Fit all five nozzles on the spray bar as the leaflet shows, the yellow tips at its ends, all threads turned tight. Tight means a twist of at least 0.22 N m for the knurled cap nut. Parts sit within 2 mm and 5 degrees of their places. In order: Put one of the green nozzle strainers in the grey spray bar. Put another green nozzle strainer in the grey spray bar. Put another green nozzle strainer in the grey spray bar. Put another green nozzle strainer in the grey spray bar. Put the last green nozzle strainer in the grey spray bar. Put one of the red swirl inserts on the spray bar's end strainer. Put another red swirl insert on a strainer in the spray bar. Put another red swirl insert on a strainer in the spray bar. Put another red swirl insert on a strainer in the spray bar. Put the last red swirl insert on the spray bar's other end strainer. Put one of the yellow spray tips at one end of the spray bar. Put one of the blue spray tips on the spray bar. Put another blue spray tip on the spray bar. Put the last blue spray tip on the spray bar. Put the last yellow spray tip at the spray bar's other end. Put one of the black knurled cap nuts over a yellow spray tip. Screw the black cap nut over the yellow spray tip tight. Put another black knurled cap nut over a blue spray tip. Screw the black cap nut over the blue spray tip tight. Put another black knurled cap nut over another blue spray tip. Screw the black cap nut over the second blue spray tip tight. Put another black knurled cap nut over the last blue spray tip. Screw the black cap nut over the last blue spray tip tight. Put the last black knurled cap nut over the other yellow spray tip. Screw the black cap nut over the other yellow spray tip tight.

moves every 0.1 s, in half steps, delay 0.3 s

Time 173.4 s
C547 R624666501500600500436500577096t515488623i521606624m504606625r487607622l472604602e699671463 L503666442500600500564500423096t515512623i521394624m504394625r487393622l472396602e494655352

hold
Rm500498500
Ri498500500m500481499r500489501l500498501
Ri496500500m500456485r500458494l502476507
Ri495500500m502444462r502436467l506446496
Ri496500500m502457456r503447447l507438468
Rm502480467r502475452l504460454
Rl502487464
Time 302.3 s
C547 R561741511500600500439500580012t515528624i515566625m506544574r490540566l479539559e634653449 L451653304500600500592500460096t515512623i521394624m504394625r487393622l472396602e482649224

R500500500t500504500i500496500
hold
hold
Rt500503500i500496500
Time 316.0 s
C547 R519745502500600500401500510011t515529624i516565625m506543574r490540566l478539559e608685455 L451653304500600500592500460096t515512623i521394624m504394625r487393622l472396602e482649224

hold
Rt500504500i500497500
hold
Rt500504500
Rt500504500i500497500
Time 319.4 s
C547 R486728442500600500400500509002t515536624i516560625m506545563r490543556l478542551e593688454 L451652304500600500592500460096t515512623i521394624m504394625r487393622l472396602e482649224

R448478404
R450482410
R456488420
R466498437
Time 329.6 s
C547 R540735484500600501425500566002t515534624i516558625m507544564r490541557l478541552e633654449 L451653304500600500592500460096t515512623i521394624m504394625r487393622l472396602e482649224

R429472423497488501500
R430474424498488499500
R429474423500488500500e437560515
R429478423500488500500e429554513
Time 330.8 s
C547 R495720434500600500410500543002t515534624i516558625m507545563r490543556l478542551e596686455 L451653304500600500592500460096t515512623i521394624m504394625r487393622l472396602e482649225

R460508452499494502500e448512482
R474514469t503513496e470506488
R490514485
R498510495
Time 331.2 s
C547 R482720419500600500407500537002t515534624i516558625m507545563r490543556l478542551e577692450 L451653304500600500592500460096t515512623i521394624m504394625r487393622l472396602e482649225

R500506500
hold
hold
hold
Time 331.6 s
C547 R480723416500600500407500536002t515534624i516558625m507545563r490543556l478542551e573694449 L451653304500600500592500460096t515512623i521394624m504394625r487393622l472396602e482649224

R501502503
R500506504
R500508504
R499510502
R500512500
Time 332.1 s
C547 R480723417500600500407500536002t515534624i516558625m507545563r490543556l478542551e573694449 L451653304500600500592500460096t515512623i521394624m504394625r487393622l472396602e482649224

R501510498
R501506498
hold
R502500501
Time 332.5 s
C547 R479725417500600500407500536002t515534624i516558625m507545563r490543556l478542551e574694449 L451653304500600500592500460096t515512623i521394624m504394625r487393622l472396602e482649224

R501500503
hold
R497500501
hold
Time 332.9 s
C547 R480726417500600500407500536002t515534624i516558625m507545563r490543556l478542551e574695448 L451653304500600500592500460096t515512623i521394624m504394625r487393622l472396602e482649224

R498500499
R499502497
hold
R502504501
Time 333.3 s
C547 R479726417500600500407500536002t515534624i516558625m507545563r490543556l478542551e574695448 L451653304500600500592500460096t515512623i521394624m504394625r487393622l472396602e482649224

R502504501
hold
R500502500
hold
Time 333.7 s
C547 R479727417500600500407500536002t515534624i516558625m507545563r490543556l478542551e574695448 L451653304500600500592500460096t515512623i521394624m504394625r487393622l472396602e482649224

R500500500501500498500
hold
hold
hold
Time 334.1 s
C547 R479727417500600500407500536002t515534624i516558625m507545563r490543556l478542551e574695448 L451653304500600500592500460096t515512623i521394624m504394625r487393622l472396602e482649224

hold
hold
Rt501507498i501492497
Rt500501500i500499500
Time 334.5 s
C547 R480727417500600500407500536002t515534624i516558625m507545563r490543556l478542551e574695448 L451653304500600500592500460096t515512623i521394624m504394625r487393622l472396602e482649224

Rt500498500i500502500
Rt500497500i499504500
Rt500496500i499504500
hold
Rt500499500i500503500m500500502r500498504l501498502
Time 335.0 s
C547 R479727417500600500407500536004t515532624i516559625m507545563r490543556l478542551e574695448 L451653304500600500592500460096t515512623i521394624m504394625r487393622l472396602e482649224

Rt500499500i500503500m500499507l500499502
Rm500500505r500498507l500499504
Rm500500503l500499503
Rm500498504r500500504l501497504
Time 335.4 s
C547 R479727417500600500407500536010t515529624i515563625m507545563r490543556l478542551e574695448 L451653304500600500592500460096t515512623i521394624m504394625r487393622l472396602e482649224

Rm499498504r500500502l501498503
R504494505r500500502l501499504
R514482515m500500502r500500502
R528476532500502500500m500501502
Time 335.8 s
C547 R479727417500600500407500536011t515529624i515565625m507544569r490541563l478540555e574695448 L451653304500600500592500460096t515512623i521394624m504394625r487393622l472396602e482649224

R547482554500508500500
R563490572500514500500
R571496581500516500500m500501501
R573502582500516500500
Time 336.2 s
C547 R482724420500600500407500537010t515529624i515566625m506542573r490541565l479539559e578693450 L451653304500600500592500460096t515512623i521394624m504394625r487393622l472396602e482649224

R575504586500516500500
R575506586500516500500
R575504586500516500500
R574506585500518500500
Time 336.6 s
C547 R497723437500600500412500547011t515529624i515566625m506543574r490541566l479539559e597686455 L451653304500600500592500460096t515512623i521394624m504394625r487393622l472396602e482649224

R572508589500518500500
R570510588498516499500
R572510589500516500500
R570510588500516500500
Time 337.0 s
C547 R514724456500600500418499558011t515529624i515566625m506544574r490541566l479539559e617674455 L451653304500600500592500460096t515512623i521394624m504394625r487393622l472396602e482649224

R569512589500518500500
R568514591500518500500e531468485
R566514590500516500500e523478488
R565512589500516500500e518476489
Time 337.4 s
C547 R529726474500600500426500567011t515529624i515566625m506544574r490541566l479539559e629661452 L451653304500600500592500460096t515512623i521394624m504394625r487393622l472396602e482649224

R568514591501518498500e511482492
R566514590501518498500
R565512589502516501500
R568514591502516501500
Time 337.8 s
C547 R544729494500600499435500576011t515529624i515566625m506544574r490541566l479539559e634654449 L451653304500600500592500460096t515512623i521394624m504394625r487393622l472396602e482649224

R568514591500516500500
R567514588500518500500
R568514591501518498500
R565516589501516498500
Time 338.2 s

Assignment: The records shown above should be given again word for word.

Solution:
Fit all five nozzles on the spray bar as the leaflet shows, the yellow tips at its ends, all threads turned tight. Tight means a twist of at least 0.22 N m for the knurled cap nut. Parts sit within 2 mm and 5 degrees of their places. In order: Put one of the green nozzle strainers in the grey spray bar. Put another green nozzle strainer in the grey spray bar. Put another green nozzle strainer in the grey spray bar. Put another green nozzle strainer in the grey spray bar. Put the last green nozzle strainer in the grey spray bar. Put one of the red swirl inserts on the spray bar's end strainer. Put another red swirl insert on a strainer in the spray bar. Put another red swirl insert on a strainer in the spray bar. Put another red swirl insert on a strainer in the spray bar. Put the last red swirl insert on the spray bar's other end strainer. Put one of the yellow spray tips at one end of the spray bar. Put one of the blue spray tips on the spray bar. Put another blue spray tip on the spray bar. Put the last blue spray tip on the spray bar. Put the last yellow spray tip at the spray bar's other end. Put one of the black knurled cap nuts over a yellow spray tip. Screw the black cap nut over the yellow spray tip tight. Put another black knurled cap nut over a blue spray tip. Screw the black cap nut over the blue spray tip tight. Put another black knurled cap nut over another blue spray tip. Screw the black cap nut over the second blue spray tip tight. Put another black knurled cap nut over the last blue spray tip. Screw the black cap nut over the last blue spray tip tight. Put the last black knurled cap nut over the other yellow spray tip. Screw the black cap nut over the other yellow spray tip tight.

moves every 0.1 s, in half steps, delay 0.3 s

Time 173.4 s
C547 R624666501500600500436500577096t515488623i521606624m504606625r487607622l472604602e699671463 L503666442500600500564500423096t515512623i521394624m504394625r487393622l472396602e494655352

hold
Rm500498500
Ri498500500m500481499r500489501l500498501
Ri496500500m500456485r500458494l502476507
Ri495500500m502444462r502436467l506446496
Ri496500500m502457456r503447447l507438468
Rm502480467r502475452l504460454
Rl502487464
Time 302.3 s
C547 R561741511500600500439500580012t515528624i515566625m506544574r490540566l479539559e634653449 L451653304500600500592500460096t515512623i521394624m504394625r487393622l472396602e482649224

R500500500t500504500i500496500
hold
hold
Rt500503500i500496500
Time 316.0 s
C547 R519745502500600500401500510011t515529624i516565625m506543574r490540566l478539559e608685455 L451653304500600500592500460096t515512623i521394624m504394625r487393622l472396602e482649224

hold
Rt500504500i500497500
hold
Rt500504500
Rt500504500i500497500
Time 319.4 s
C547 R486728442500600500400500509002t515536624i516560625m506545563r490543556l478542551e593688454 L451652304500600500592500460096t515512623i521394624m504394625r487393622l472396602e482649224

R448478404
R450482410
R456488420
R466498437
Time 329.6 s
C547 R540735484500600501425500566002t515534624i516558625m507544564r490541557l478541552e633654449 L451653304500600500592500460096t515512623i521394624m504394625r487393622l472396602e482649224

R429472423497488501500
R430474424498488499500
R429474423500488500500e437560515
R429478423500488500500e429554513
Time 330.8 s
C547 R495720434500600500410500543002t515534624i516558625m507545563r490543556l478542551e596686455 L451653304500600500592500460096t515512623i521394624m504394625r487393622l472396602e482649225

R460508452499494502500e448512482
R474514469t503513496e470506488
R490514485
R498510495
Time 331.2 s
C547 R482720419500600500407500537002t515534624i516558625m507545563r490543556l478542551e577692450 L451653304500600500592500460096t515512623i521394624m504394625r487393622l472396602e482649225

R500506500
hold
hold
hold
Time 331.6 s
C547 R480723416500600500407500536002t515534624i516558625m507545563r490543556l478542551e573694449 L451653304500600500592500460096t515512623i521394624m504394625r487393622l472396602e482649224

R501502503
R500506504
R500508504
R499510502
R500512500
Time 332.1 s
C547 R480723417500600500407500536002t515534624i516558625m507545563r490543556l478542551e573694449 L451653304500600500592500460096t515512623i521394624m504394625r487393622l472396602e482649224

R501510498
R501506498
hold
R502500501
Time 332.5 s
C547 R479725417500600500407500536002t515534624i516558625m507545563r490543556l478542551e574694449 L451653304500600500592500460096t515512623i521394624m504394625r487393622l472396602e482649224

R501500503
hold
R497500501
hold
Time 332.9 s
C547 R480726417500600500407500536002t515534624i516558625m507545563r490543556l478542551e574695448 L451653304500600500592500460096t515512623i521394624m504394625r487393622l472396602e482649224

R498500499
R499502497
hold
R502504501
Time 333.3 s
C547 R479726417500600500407500536002t515534624i516558625m507545563r490543556l478542551e574695448 L451653304500600500592500460096t515512623i521394624m504394625r487393622l472396602e482649224

R502504501
hold
R500502500
hold
Time 333.7 s
C547 R479727417500600500407500536002t515534624i516558625m507545563r490543556l478542551e574695448 L451653304500600500592500460096t515512623i521394624m504394625r487393622l472396602e482649224

R500500500501500498500
hold
hold
hold
Time 334.1 s
C547 R479727417500600500407500536002t515534624i516558625m507545563r490543556l478542551e574695448 L451653304500600500592500460096t515512623i521394624m504394625r487393622l472396602e482649224

hold
hold
Rt501507498i501492497
Rt500501500i500499500
Time 334.5 s
C547 R480727417500600500407500536002t515534624i516558625m507545563r490543556l478542551e574695448 L451653304500600500592500460096t515512623i521394624m504394625r487393622l472396602e482649224

Rt500498500i500502500
Rt500497500i499504500
Rt500496500i499504500
hold
Rt500499500i500503500m500500502r500498504l501498502
Time 335.0 s
C547 R479727417500600500407500536004t515532624i516559625m507545563r490543556l478542551e574695448 L451653304500600500592500460096t515512623i521394624m504394625r487393622l472396602e482649224

Rt500499500i500503500m500499507l500499502
Rm500500505r500498507l500499504
Rm500500503l500499503
Rm500498504r500500504l501497504
Time 335.4 s
C547 R479727417500600500407500536010t515529624i515563625m507545563r490543556l478542551e574695448 L451653304500600500592500460096t515512623i521394624m504394625r487393622l472396602e482649224

Rm499498504r500500502l501498503
R504494505r500500502l501499504
R514482515m500500502r500500502
R528476532500502500500m500501502
Time 335.8 s
C547 R479727417500600500407500536011t515529624i515565625m507544569r490541563l478540555e574695448 L451653304500600500592500460096t515512623i521394624m504394625r487393622l472396602e482649224

R547482554500508500500
R563490572500514500500
R571496581500516500500m500501501
R573502582500516500500
Time 336.2 s
C547 R482724420500600500407500537010t515529624i515566625m506542573r490541565l479539559e578693450 L451653304500600500592500460096t515512623i521394624m504394625r487393622l472396602e482649224

R575504586500516500500
R575506586500516500500
R575504586500516500500
R574506585500518500500
Time 336.6 s
C547 R497723437500600500412500547011t515529624i515566625m506543574r490541566l479539559e597686455 L451653304500600500592500460096t515512623i521394624m504394625r487393622l472396602e482649224

R572508589500518500500
R570510588498516499500
R572510589500516500500
R570510588500516500500
Time 337.0 s
C547 R514724456500600500418499558011t515529624i515566625m506544574r490541566l479539559e617674455 L451653304500600500592500460096t515512623i521394624m504394625r487393622l472396602e482649224

R569512589500518500500
R568514591500518500500e531468485
R566514590500516500500e523478488
R565512589500516500500e518476489
Time 337.4 s
C547 R529726474500600500426500567011t515529624i515566625m506544574r490541566l479539559e629661452 L451653304500600500592500460096t515512623i521394624m504394625r487393622l472396602e482649224

R568514591501518498500e511482492
R566514590501518498500
R565512589502516501500
R568514591502516501500
Time 337.8 s
C547 R544729494500600499435500576011t515529624i515566625m506544574r490541566l479539559e634654449 L451653304500600500592500460096t515512623i521394624m504394625r487393622l472396602e482649224

R568514591500516500500
R567514588500518500500
R568514591501518498500
R565516589501516498500
Time 338.2 s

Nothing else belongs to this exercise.